Baseball gave no reason for the rejection, and Prentice declined to speculate.

"The Royals' board is dedicated obviously to keeping the sale price at a minimum of $75 million," Prentice said. "But what would happen if the Prentice group withdrew its bid and the board were to be faced with a lower offer from another source?

"The board would be faced with a terrible dilemma: Sell the team for a lower price - or open up bidding to purchasers who would be granted the right to move the team at some point in the future."

Founding owner Ewing Kauffman, who died in 1993, directed that the team be sold to a buyer who would promise to keep it in Kansas City, and that money from the sale be used to fund charities in the area.

Kauffman's succession plan contained a six-year period to find an owner who would keep the team in Kansas City. That runs out Jan. 1, 2002, and after that, the team must be sold to the highest bidder with no guarantees of where it will operate.

"Our proposal becomes a conscience protecting the character of Mr. Kauffman's legacy," Prentice said. "Major league baseball would have to look this community in the eye and tell it that rather than having the Prentice group own the team, the Kansas City Royals should be put on the national auction block and sold to an owner with the right to move the team from Kansas City."

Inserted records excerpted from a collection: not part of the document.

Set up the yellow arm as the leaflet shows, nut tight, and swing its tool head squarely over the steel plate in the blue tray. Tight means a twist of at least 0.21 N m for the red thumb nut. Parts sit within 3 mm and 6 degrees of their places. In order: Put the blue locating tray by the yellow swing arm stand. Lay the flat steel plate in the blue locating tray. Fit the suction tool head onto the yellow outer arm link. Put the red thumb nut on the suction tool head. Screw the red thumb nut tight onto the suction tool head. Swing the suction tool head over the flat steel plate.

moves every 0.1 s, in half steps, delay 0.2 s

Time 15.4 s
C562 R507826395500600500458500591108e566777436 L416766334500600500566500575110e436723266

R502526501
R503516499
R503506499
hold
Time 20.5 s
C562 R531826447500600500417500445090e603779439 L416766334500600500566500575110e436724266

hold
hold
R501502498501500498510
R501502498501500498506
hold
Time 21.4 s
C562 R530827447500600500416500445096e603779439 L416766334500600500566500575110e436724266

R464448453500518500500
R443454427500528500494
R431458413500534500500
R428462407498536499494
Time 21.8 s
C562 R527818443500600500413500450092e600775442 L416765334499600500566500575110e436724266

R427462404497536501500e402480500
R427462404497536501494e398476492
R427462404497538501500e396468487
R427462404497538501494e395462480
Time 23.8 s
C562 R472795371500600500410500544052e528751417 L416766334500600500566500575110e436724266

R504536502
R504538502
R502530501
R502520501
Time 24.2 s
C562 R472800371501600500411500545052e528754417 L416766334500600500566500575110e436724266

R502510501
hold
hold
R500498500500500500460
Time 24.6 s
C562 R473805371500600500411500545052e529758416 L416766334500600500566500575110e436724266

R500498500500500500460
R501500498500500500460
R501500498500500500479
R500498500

Prentice said "90 percent" of his investment group remains solidly committed.

"We have the $75 million even if a few people opt out," he said. "When the Royals ask for new bids and new proposals, ours will be there."

Prentice's group includes some of Kansas City's most prominent families, including golfer Tom Watson and former Negro leagues star Buck O'Neil.

"We're focused on going forward," Prentice said. "If suitable alternatives don't come forward, then I believe we will be able to find a way to addres whatever issues they may have had. But we don't know what those issues are. I've talked to a couple of members of the board. They support me."

Prentice said he was not planning any legal action against baseball. O'Neil said Prentice's personality may not be attractive to corporate-minded owners.

"I don't know how much of a chance he's got now," said O'Neil. "The powers that be in baseball have said no. My thinking is this

he's a baseball salesman in the image of a Calvin Griffith or a Bill Veeck, and that's just not where owners want to be these days."